Proof of the third scene (f) in 22 years

F topic
The question ： Given an undirected graph , Ask two points each time x, y, Ask whether there is one n Permutation , Make the first element x, The last element is y, And any prefix of the arrangement 、 Any suffix is connected .
solution
（ I found that I can't order double , Quickly get started with graph theory 555
It's not hard to think of something related to cutting points , But only part of it qaq
This question should start with a bit of dual nature
Disorderly classification and discussion
If uv Double at the same point , Bipartite property , Deleting any point can keep the connection , So direct yes.
If uv At different points, double , And a total of two points are double and adjacent .（ Let's not consider the disconnected situation ）.
It is also possible to construct permutations $p_1{p}_2...pn$ Of , among $p\mathrm{1..}pi$ Belong to a dot double ,$p_{i+1}...pn$ Belong to another ,$u=p_1,v=p_n$
If there are more pairs, consider how to construct , After using double shrinking points , It's a tree . because uv Must be at the beginning and end of the array , This tree must be in the form of a chain ,uv The point pair must be at the beginning and end of the chain . The conclusion feels good .
The counter evidence method randomly proves that this tree is a chain ：
Suppose it's not a chain , There are at least three leaves , set up uv The dot pairs are U,V(U≠V), The other leaf is T. Might as well set U And T Of lca by LCA, We will first UV Path construction to permutation p in ,
$p_1...p_{i}The\; corresponding\; isU->LCAPoints\; on\; this\; path\; are\; double$, $p_{i+1}...p_{n}The\; corresponding\; isU->LCAPoints\; on\; this\; path\; are\; double$,（ Omission does not mean a series of consecutive subscripts ）
There is still T->LCA The dot pairs on this path are not added to the arrangement , Consider if there is only T and LCA Two points , How to construct .
Because a point may belong to multiple point pairs at the same time , Suppose dot double LCA Middle link U, Connect T The point of （LCA,U,T It's a set of points ！） Belong to at the same time LCA,U and T（ But when shrinking, it can only be temporarily placed in a set , Let's say that now LCA This collection ）, Because this situation can increase the connectivity between point pairs , Thus, it is easier to construct the arrangement （ Poor expression qaq）, We set this key point as k spot .

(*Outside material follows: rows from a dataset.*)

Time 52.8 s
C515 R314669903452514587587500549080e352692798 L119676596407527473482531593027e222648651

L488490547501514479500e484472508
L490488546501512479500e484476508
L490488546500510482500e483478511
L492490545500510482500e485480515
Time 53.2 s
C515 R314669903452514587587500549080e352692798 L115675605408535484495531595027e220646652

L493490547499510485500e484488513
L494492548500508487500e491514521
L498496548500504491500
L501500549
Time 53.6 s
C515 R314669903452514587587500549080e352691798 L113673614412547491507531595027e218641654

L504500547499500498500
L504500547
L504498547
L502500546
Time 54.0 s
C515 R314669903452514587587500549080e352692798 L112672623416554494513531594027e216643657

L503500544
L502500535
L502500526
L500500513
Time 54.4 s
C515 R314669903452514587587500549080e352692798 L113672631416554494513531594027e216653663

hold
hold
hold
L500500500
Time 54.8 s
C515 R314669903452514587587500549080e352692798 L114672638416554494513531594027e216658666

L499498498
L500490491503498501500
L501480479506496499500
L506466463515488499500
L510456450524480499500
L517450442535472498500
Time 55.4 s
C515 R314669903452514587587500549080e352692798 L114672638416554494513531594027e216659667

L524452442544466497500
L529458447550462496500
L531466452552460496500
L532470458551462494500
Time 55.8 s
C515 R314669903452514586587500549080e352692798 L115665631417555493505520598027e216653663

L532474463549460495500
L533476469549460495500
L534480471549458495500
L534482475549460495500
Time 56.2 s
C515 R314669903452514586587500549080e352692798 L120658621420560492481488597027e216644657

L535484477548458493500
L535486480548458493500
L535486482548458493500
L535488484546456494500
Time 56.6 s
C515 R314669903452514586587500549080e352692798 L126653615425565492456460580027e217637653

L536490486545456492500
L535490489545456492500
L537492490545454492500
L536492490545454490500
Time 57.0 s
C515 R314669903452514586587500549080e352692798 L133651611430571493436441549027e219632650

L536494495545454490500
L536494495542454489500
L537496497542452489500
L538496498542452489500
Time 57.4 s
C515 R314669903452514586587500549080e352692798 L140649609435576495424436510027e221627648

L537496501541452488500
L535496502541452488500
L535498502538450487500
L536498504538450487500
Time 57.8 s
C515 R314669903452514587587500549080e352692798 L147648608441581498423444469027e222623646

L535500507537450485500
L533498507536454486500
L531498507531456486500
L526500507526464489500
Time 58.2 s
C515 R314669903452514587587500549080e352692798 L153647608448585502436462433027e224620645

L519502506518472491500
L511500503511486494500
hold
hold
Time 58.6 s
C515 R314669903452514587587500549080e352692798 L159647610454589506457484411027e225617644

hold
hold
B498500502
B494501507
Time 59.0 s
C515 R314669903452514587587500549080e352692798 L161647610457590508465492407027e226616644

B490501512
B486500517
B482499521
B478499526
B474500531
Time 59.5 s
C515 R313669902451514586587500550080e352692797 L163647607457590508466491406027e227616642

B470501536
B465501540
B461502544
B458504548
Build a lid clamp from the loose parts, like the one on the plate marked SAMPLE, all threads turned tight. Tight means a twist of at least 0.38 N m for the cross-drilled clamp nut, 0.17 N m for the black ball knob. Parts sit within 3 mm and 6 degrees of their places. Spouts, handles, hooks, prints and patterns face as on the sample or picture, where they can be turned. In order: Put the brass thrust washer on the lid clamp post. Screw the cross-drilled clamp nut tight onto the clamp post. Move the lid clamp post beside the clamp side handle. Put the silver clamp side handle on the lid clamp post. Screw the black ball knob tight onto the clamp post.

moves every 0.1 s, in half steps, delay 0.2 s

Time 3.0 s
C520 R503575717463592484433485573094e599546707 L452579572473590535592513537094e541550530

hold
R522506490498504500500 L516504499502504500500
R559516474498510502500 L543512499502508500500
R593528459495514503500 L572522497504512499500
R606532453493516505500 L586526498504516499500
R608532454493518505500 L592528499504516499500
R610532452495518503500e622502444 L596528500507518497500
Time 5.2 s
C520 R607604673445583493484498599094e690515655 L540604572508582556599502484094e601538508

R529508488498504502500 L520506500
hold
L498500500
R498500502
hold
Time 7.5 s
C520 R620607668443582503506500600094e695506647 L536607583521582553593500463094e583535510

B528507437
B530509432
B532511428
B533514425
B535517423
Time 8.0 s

Now? U To V This path has been placed in the arrangement , Consider joining T. Consider keeping the prefixes of the permutation connected , The best way is to join k after , Just put T In the point , hypothesis k There's one in the back T In the point q, Let's look at the permutation suffix , Suffix at this time V To T The paths are disconnected , because k stay q front ！！！
Then the reasoning to the worse case can not be constructed ！
Certificate completion

If uv If the dot pair is at the beginning and end , We need to make a special judgment uv It's the case of cutting points . After all, the above can only guarantee the construction of uv Separate arrangement , And make sure that uv Connectivity between .
Pay attention to special judgment n=2 The situation of , Always be yes.